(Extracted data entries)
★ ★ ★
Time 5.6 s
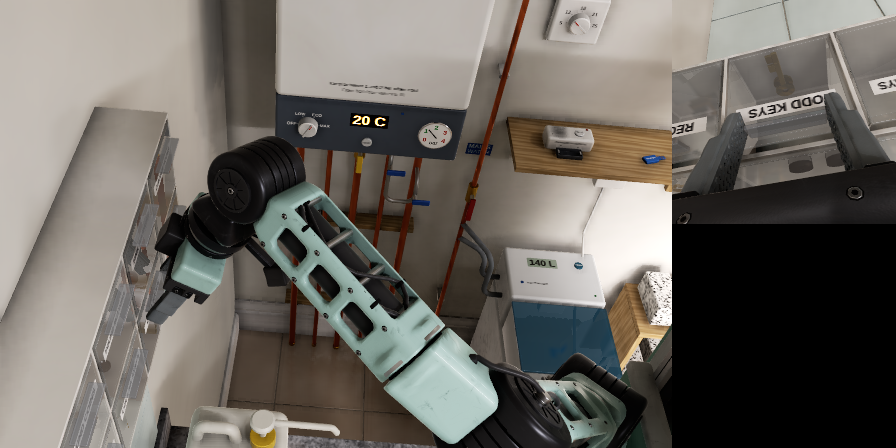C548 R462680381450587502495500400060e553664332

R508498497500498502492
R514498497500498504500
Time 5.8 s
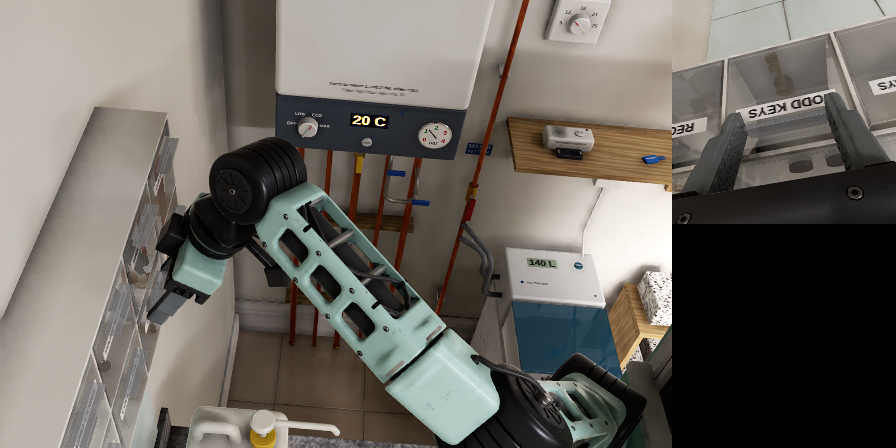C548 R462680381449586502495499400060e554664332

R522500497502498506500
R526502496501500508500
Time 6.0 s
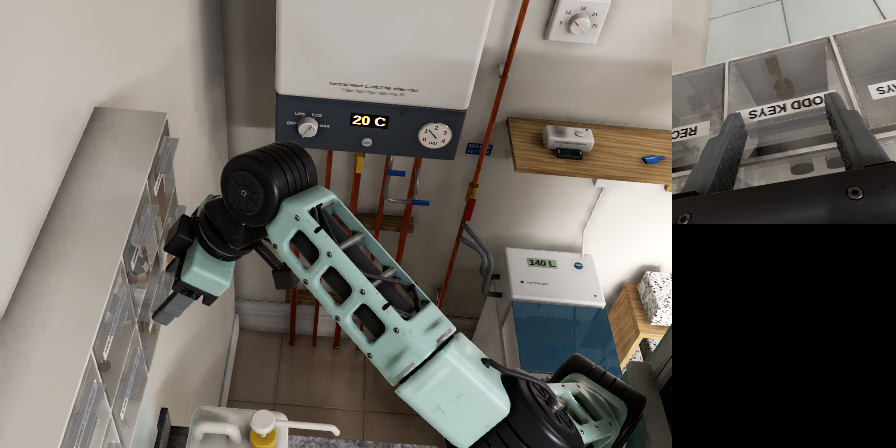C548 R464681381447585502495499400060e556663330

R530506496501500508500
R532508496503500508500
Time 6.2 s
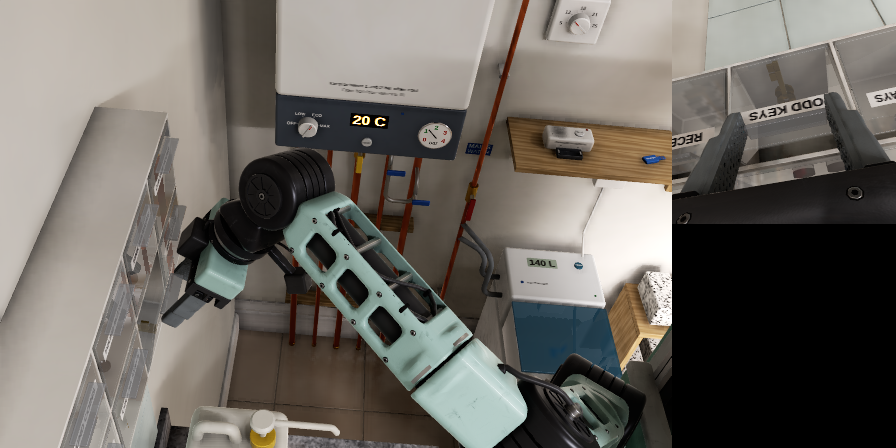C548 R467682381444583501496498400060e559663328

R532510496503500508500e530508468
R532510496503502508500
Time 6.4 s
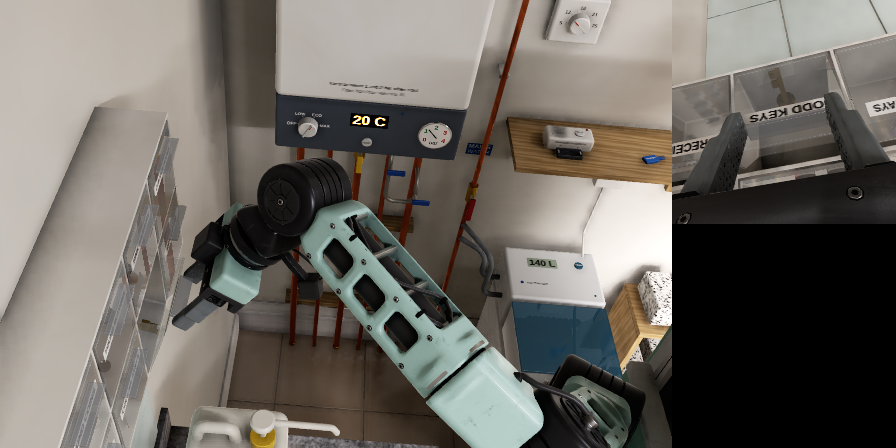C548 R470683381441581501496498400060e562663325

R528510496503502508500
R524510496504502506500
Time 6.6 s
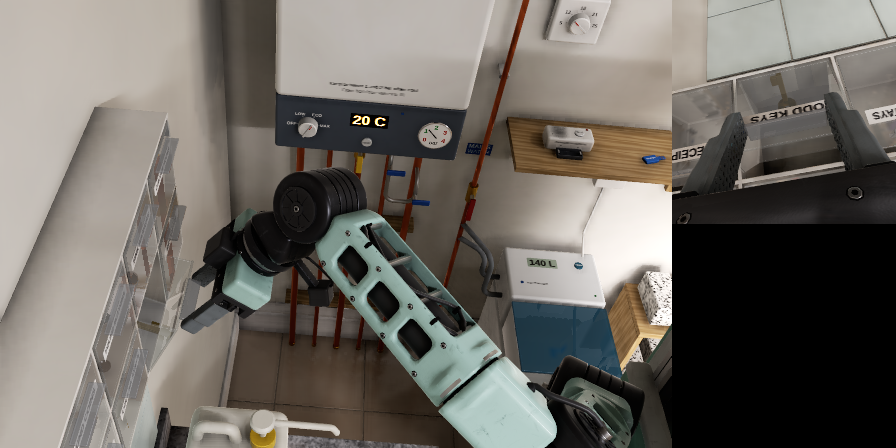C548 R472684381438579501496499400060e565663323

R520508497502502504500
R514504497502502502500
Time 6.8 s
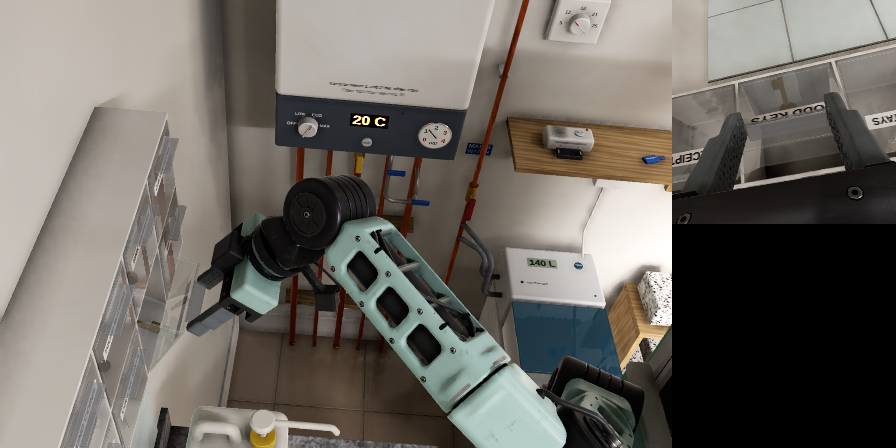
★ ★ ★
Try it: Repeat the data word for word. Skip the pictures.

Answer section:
Time 5.6 s
C548 R462680381450587502495500400060e553664332

R508498497500498502492
R514498497500498504500
Time 5.8 s
C548 R462680381449586502495499400060e554664332

R522500497502498506500
R526502496501500508500
Time 6.0 s
C548 R464681381447585502495499400060e556663330

R530506496501500508500
R532508496503500508500
Time 6.2 s
C548 R467682381444583501496498400060e559663328

R532510496503500508500e530508468
R532510496503502508500
Time 6.4 s
C548 R470683381441581501496498400060e562663325

R528510496503502508500
R524510496504502506500
Time 6.6 s
C548 R472684381438579501496499400060e565663323

R520508497502502504500
R514504497502502502500
Time 6.8 s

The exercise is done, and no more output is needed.